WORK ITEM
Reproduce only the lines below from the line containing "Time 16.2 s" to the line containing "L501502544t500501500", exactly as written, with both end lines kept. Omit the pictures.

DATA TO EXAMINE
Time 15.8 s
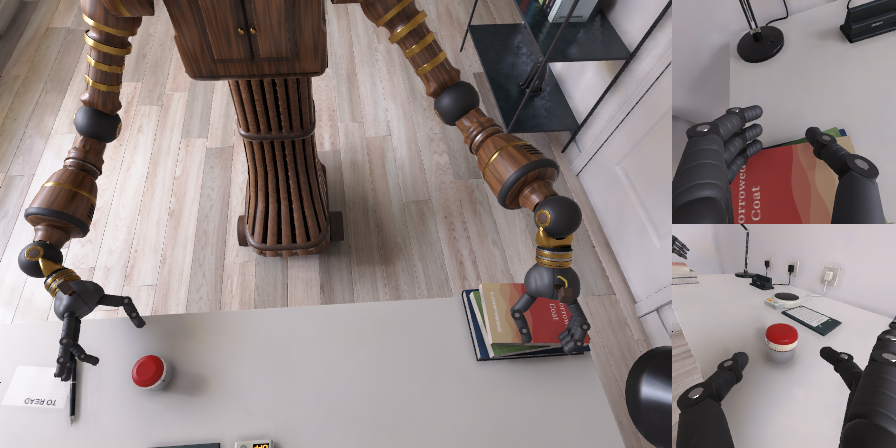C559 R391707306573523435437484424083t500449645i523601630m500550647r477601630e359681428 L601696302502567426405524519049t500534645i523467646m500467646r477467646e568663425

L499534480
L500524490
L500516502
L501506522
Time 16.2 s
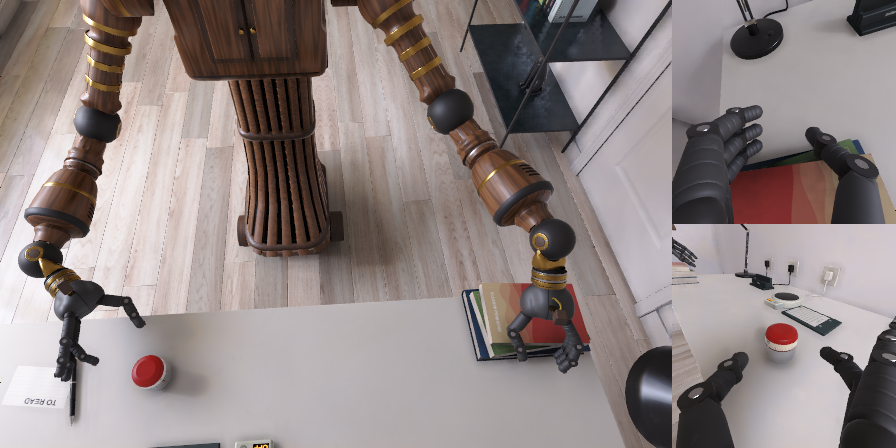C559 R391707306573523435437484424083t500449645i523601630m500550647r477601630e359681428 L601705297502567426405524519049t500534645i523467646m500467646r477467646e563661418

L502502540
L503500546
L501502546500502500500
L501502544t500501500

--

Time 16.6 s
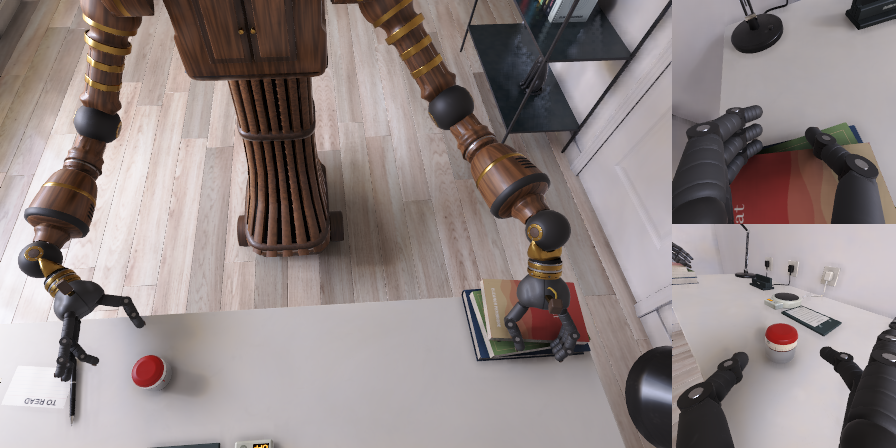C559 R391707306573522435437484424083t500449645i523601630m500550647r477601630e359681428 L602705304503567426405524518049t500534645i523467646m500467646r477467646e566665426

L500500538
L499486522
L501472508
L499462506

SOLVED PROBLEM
Time 16.2 s
C559 R391707306573523435437484424083t500449645i523601630m500550647r477601630e359681428 L601705297502567426405524519049t500534645i523467646m500467646r477467646e563661418

L502502540
L503500546
L501502546500502500500
L501502544t500501500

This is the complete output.